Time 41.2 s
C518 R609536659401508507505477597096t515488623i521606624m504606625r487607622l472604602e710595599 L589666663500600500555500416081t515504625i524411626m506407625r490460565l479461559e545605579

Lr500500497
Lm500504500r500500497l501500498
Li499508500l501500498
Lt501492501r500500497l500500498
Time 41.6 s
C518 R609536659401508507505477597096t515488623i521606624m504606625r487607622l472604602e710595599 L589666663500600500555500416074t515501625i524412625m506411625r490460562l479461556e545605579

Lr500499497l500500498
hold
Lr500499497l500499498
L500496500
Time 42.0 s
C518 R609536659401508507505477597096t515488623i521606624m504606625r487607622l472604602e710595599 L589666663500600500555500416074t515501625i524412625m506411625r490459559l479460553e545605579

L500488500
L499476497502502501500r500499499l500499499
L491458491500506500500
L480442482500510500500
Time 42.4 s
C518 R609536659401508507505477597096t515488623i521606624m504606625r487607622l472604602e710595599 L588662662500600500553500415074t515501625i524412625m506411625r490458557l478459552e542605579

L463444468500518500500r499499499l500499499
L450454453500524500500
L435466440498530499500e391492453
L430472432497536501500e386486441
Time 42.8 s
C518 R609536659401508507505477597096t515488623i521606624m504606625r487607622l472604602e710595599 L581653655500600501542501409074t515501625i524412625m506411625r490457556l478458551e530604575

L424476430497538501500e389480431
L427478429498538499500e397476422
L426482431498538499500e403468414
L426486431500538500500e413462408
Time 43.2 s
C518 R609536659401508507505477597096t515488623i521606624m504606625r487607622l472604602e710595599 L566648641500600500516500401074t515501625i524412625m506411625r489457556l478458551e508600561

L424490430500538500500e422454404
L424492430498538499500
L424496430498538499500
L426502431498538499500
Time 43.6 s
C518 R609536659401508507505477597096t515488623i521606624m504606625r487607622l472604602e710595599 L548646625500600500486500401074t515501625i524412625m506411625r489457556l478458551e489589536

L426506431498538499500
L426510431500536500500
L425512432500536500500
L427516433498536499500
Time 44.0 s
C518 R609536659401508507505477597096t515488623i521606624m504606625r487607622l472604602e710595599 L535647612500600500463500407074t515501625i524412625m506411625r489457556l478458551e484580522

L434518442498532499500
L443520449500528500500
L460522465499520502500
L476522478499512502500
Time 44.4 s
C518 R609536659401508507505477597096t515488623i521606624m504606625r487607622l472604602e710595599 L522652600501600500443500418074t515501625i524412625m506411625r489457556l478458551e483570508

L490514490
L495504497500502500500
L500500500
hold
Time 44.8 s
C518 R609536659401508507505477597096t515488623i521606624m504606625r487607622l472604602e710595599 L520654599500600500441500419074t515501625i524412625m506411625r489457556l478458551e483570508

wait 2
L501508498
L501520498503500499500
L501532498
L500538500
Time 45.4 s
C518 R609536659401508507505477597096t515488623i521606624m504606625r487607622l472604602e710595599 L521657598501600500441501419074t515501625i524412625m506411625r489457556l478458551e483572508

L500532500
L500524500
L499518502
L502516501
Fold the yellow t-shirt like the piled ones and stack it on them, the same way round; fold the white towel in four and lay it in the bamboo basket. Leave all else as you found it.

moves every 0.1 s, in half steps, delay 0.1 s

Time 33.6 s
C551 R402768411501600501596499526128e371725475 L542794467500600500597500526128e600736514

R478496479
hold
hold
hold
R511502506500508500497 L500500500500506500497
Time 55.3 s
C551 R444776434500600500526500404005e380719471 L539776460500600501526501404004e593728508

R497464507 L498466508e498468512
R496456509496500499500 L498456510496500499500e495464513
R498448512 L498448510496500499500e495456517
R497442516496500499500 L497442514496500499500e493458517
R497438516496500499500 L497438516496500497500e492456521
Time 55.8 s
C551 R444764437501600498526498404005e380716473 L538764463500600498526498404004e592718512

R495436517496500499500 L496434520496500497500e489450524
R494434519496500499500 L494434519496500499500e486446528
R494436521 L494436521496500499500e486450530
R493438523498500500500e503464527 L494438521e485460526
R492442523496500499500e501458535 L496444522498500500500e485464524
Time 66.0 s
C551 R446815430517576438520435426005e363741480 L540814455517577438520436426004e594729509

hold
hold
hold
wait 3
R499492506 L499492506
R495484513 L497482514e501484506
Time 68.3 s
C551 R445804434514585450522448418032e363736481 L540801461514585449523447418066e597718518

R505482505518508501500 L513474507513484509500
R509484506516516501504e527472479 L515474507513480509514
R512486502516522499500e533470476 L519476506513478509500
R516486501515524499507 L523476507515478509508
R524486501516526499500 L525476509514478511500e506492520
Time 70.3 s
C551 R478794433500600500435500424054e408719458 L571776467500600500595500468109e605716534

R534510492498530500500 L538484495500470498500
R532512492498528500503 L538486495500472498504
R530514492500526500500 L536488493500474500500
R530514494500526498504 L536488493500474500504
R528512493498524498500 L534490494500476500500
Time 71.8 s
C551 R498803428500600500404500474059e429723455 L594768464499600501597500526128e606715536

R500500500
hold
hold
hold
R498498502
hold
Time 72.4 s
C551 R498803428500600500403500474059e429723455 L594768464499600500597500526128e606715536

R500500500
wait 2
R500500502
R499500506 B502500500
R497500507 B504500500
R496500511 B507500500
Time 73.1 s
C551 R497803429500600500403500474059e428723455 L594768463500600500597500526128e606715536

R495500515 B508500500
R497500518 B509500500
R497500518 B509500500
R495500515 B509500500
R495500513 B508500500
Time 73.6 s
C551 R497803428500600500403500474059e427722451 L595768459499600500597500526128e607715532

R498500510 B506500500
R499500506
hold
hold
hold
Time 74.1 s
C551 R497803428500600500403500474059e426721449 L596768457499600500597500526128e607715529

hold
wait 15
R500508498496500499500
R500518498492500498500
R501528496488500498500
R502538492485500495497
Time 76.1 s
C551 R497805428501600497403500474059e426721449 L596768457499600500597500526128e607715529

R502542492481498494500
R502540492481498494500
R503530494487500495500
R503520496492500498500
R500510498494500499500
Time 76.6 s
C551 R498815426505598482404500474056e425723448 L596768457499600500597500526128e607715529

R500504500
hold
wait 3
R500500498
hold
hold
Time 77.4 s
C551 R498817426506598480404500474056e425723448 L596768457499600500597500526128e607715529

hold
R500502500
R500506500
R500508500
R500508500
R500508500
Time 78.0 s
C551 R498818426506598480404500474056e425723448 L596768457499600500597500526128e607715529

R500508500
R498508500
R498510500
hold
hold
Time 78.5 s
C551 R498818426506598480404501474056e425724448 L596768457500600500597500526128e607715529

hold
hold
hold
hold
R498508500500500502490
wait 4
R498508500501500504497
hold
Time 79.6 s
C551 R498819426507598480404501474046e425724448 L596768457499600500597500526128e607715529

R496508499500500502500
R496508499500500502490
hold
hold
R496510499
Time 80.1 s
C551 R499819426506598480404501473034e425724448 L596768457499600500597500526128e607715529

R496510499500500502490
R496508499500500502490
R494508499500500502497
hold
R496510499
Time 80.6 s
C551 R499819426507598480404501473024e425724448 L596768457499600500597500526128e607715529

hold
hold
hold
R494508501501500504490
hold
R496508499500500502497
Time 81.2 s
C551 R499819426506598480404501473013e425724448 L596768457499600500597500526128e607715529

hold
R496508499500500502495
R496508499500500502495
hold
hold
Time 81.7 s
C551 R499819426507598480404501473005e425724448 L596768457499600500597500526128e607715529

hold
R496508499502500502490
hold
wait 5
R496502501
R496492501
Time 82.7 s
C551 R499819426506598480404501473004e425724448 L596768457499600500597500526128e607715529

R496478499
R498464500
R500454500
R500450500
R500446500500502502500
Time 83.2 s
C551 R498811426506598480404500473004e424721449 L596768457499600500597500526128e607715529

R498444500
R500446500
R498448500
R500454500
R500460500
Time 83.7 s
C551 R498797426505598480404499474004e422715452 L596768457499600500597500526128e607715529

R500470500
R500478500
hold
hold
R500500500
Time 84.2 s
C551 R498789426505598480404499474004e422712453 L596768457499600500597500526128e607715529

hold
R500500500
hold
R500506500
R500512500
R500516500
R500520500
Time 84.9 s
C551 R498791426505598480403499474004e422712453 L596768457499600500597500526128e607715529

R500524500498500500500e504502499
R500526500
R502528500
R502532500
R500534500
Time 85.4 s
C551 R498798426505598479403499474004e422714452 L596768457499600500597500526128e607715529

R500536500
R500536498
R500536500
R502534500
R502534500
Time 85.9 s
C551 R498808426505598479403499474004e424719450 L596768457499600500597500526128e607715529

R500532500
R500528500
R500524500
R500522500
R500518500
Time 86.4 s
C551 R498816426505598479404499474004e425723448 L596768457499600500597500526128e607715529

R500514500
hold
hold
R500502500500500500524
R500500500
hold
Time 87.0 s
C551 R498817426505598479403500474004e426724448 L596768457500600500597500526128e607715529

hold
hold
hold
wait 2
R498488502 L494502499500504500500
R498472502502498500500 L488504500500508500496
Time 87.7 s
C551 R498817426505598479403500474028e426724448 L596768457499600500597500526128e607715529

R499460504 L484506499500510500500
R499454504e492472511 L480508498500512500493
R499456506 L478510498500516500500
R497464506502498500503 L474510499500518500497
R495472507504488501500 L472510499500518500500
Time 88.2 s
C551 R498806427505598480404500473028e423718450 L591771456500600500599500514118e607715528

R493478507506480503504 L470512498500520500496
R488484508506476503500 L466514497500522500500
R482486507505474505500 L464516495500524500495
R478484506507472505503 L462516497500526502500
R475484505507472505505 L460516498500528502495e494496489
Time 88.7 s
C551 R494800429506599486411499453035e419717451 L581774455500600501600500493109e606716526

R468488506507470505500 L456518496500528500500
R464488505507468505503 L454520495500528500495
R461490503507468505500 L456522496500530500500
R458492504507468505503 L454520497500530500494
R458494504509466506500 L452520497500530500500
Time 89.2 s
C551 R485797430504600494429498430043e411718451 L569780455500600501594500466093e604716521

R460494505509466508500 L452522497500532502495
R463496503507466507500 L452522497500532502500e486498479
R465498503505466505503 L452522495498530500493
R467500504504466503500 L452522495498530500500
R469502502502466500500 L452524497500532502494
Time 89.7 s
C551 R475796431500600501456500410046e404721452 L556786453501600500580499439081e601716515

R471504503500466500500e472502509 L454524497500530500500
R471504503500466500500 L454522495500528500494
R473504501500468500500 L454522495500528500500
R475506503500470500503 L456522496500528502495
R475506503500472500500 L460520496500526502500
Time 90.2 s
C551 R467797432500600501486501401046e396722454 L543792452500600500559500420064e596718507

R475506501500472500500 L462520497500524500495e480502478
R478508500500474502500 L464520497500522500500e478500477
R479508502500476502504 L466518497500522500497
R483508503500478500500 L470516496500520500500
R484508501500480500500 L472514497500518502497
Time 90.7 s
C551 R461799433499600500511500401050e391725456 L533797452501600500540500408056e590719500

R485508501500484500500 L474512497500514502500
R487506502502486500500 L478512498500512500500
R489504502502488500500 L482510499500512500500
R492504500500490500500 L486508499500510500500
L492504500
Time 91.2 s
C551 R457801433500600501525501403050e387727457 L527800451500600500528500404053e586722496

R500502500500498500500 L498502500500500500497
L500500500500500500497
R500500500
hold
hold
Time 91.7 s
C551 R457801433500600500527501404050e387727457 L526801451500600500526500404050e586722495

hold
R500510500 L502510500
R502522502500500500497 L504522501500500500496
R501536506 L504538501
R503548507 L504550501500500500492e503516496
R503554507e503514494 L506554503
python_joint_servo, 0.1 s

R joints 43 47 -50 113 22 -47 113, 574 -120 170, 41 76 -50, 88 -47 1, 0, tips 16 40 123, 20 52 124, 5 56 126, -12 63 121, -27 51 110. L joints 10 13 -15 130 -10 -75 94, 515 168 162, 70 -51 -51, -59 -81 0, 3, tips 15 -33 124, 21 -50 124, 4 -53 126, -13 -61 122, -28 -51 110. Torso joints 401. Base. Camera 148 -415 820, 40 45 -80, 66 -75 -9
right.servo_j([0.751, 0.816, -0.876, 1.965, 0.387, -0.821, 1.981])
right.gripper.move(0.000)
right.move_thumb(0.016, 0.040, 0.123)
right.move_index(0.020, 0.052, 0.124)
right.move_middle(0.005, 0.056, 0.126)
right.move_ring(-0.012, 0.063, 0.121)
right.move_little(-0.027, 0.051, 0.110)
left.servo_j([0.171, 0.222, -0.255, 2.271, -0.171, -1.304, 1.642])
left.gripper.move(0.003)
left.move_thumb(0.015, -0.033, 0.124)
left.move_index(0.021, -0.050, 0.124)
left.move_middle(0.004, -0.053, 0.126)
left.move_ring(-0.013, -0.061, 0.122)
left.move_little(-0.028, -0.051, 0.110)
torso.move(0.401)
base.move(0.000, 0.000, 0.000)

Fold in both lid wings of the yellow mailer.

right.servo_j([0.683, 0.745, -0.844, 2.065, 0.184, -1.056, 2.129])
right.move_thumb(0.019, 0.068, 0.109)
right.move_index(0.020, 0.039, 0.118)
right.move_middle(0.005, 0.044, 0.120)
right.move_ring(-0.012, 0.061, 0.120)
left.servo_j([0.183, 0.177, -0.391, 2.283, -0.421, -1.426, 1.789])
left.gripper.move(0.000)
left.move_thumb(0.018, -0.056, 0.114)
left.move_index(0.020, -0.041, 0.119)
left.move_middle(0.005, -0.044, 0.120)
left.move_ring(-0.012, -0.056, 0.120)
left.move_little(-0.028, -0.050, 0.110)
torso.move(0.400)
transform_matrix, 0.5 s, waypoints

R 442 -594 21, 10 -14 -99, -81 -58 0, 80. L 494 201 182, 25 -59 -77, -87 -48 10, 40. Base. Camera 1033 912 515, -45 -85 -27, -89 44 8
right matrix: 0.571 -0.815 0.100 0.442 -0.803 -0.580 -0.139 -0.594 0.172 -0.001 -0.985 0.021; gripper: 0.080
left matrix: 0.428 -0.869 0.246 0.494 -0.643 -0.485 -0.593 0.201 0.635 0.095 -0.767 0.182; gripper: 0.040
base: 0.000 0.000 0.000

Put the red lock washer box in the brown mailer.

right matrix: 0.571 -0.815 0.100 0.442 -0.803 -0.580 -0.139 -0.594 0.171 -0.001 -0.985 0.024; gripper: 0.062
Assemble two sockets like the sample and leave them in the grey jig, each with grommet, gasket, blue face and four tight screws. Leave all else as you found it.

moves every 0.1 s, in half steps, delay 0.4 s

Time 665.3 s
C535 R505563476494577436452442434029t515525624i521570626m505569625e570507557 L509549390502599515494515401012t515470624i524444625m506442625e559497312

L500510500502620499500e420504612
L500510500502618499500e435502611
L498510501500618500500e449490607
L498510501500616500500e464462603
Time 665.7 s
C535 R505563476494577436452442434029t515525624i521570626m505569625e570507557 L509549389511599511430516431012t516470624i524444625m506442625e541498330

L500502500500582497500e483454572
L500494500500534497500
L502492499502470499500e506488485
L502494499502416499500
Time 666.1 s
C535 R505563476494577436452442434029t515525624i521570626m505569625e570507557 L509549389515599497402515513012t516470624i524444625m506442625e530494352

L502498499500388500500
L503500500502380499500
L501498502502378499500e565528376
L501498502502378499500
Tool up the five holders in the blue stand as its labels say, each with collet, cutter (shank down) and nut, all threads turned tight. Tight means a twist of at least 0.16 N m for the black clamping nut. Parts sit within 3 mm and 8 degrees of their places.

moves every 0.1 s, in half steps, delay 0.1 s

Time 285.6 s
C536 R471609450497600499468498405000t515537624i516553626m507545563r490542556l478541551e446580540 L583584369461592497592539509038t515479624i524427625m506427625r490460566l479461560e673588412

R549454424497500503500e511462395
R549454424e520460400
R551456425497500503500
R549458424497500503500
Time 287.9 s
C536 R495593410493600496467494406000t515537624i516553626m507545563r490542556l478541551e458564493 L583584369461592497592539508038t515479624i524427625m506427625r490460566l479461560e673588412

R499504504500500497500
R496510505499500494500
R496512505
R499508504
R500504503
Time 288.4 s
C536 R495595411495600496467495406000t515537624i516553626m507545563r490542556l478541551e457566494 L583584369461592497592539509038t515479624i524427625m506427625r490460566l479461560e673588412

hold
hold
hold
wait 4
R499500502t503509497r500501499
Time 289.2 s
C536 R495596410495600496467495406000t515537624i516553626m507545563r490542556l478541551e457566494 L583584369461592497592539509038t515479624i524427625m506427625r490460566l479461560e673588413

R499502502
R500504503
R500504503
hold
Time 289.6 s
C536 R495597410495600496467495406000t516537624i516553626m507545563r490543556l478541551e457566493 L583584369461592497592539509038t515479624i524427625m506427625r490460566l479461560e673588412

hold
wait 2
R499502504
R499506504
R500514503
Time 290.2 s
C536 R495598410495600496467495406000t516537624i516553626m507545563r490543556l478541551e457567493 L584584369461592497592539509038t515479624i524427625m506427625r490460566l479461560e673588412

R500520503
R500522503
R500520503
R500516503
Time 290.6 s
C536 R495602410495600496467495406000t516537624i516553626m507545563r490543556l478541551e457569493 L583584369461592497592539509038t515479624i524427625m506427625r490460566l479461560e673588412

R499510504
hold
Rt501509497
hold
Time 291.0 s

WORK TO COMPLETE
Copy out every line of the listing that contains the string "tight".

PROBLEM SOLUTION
Assemble two sockets like the sample and leave them in the grey jig, each with grommet, gasket, blue face and four tight screws. Leave all else as you found it.
Tool up the five holders in the blue stand as its labels say, each with collet, cutter (shank down) and nut, all threads turned tight. Tight means a twist of at least 0.16 N m for the black clamping nut. Parts sit within 3 mm and 8 degrees of their places.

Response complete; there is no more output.